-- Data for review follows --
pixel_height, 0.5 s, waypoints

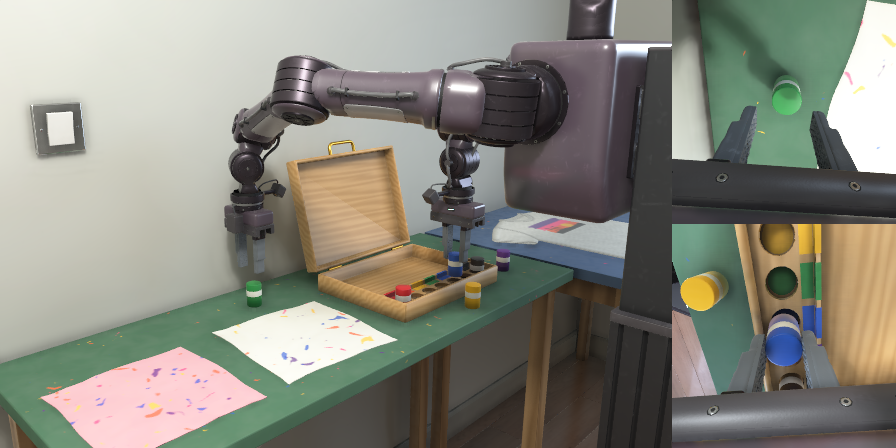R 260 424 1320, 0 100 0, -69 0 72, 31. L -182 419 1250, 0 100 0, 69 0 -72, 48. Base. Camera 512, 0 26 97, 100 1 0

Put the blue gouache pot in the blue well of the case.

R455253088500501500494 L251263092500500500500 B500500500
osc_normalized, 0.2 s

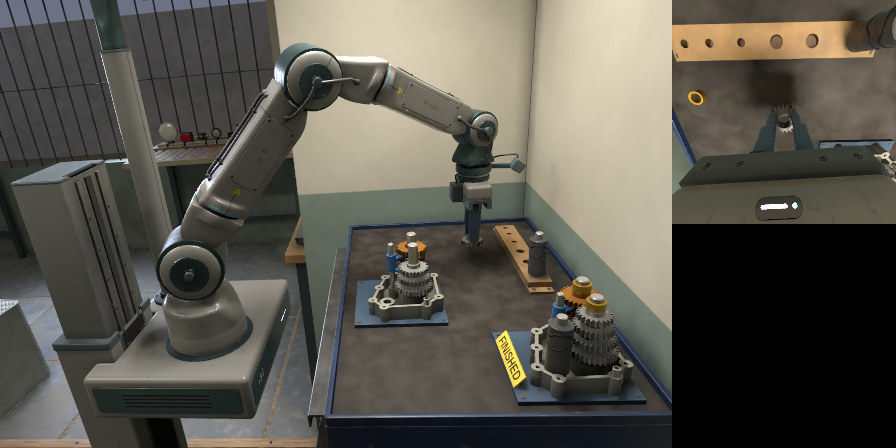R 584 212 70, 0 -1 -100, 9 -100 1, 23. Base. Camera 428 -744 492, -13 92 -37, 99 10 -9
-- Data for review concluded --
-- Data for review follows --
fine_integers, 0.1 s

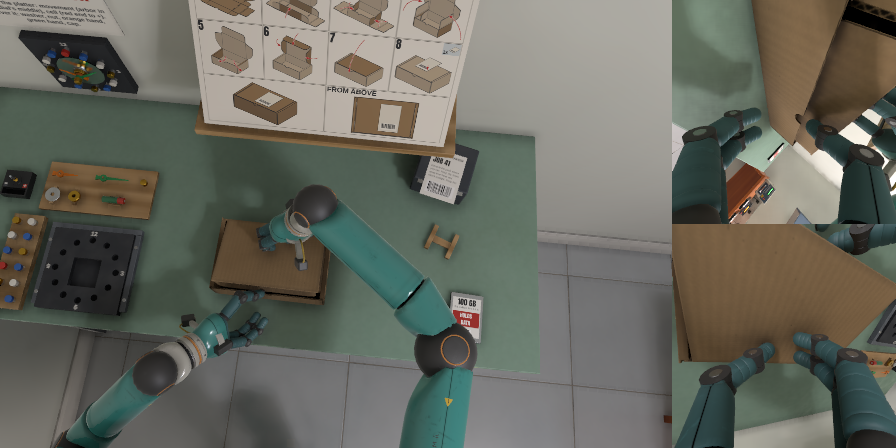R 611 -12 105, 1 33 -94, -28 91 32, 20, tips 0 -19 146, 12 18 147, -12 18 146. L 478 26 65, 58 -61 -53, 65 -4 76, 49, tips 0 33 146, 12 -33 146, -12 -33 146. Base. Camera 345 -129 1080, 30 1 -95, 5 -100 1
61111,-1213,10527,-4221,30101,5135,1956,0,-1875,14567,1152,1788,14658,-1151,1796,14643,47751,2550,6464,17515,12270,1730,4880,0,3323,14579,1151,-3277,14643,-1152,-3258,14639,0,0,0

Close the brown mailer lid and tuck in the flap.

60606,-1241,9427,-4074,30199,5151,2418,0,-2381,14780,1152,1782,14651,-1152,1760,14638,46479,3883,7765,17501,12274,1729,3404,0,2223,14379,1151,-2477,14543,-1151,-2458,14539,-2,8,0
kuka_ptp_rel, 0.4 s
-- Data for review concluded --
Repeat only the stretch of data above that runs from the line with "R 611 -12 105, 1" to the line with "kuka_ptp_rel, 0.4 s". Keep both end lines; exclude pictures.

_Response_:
R 611 -12 105, 1 33 -94, -28 91 32, 20, tips 0 -19 146, 12 18 147, -12 18 146. L 478 26 65, 58 -61 -53, 65 -4 76, 49, tips 0 33 146, 12 -33 146, -12 -33 146. Base. Camera 345 -129 1080, 30 1 -95, 5 -100 1
61111,-1213,10527,-4221,30101,5135,1956,0,-1875,14567,1152,1788,14658,-1151,1796,14643,47751,2550,6464,17515,12270,1730,4880,0,3323,14579,1151,-3277,14643,-1152,-3258,14639,0,0,0

Close the brown mailer lid and tuck in the flap.

60606,-1241,9427,-4074,30199,5151,2418,0,-2381,14780,1152,1782,14651,-1152,1760,14638,46479,3883,7765,17501,12274,1729,3404,0,2223,14379,1151,-2477,14543,-1151,-2458,14539,-2,8,0
kuka_ptp_rel, 0.4 s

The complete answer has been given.